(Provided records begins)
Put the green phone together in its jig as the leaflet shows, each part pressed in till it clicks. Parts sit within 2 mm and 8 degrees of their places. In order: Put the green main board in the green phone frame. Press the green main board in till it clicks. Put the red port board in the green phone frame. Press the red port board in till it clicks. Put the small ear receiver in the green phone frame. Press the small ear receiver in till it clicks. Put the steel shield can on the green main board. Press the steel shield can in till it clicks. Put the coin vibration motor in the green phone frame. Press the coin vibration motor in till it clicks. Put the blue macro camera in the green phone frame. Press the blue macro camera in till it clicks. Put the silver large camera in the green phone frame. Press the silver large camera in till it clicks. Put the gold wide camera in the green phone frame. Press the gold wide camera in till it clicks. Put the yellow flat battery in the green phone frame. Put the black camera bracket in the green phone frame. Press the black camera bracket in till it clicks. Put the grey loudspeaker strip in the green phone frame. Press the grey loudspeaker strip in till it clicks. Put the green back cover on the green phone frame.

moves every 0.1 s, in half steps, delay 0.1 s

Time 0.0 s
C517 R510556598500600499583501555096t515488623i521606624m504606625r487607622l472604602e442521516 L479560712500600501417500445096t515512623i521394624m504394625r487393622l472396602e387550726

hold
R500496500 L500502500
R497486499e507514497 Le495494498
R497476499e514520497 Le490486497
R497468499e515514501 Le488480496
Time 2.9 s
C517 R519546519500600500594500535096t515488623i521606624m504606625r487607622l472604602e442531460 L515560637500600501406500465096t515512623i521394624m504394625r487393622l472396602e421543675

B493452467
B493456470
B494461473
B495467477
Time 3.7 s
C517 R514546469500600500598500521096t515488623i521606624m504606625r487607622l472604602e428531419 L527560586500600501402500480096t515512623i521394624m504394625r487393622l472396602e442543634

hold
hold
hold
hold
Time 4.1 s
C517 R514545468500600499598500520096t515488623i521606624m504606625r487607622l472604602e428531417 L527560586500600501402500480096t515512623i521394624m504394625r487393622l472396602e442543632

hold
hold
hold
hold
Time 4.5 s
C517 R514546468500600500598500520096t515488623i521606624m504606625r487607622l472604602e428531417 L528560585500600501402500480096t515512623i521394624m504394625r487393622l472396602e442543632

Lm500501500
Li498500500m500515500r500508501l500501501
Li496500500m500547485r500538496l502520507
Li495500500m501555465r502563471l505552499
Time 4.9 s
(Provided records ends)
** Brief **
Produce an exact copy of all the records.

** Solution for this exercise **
Put the green phone together in its jig as the leaflet shows, each part pressed in till it clicks. Parts sit within 2 mm and 8 degrees of their places. In order: Put the green main board in the green phone frame. Press the green main board in till it clicks. Put the red port board in the green phone frame. Press the red port board in till it clicks. Put the small ear receiver in the green phone frame. Press the small ear receiver in till it clicks. Put the steel shield can on the green main board. Press the steel shield can in till it clicks. Put the coin vibration motor in the green phone frame. Press the coin vibration motor in till it clicks. Put the blue macro camera in the green phone frame. Press the blue macro camera in till it clicks. Put the silver large camera in the green phone frame. Press the silver large camera in till it clicks. Put the gold wide camera in the green phone frame. Press the gold wide camera in till it clicks. Put the yellow flat battery in the green phone frame. Put the black camera bracket in the green phone frame. Press the black camera bracket in till it clicks. Put the grey loudspeaker strip in the green phone frame. Press the grey loudspeaker strip in till it clicks. Put the green back cover on the green phone frame.

moves every 0.1 s, in half steps, delay 0.1 s

Time 0.0 s
C517 R510556598500600499583501555096t515488623i521606624m504606625r487607622l472604602e442521516 L479560712500600501417500445096t515512623i521394624m504394625r487393622l472396602e387550726

hold
R500496500 L500502500
R497486499e507514497 Le495494498
R497476499e514520497 Le490486497
R497468499e515514501 Le488480496
Time 2.9 s
C517 R519546519500600500594500535096t515488623i521606624m504606625r487607622l472604602e442531460 L515560637500600501406500465096t515512623i521394624m504394625r487393622l472396602e421543675

B493452467
B493456470
B494461473
B495467477
Time 3.7 s
C517 R514546469500600500598500521096t515488623i521606624m504606625r487607622l472604602e428531419 L527560586500600501402500480096t515512623i521394624m504394625r487393622l472396602e442543634

hold
hold
hold
hold
Time 4.1 s
C517 R514545468500600499598500520096t515488623i521606624m504606625r487607622l472604602e428531417 L527560586500600501402500480096t515512623i521394624m504394625r487393622l472396602e442543632

hold
hold
hold
hold
Time 4.5 s
C517 R514546468500600500598500520096t515488623i521606624m504606625r487607622l472604602e428531417 L528560585500600501402500480096t515512623i521394624m504394625r487393622l472396602e442543632

Lm500501500
Li498500500m500515500r500508501l500501501
Li496500500m500547485r500538496l502520507
Li495500500m501555465r502563471l505552499
Time 4.9 s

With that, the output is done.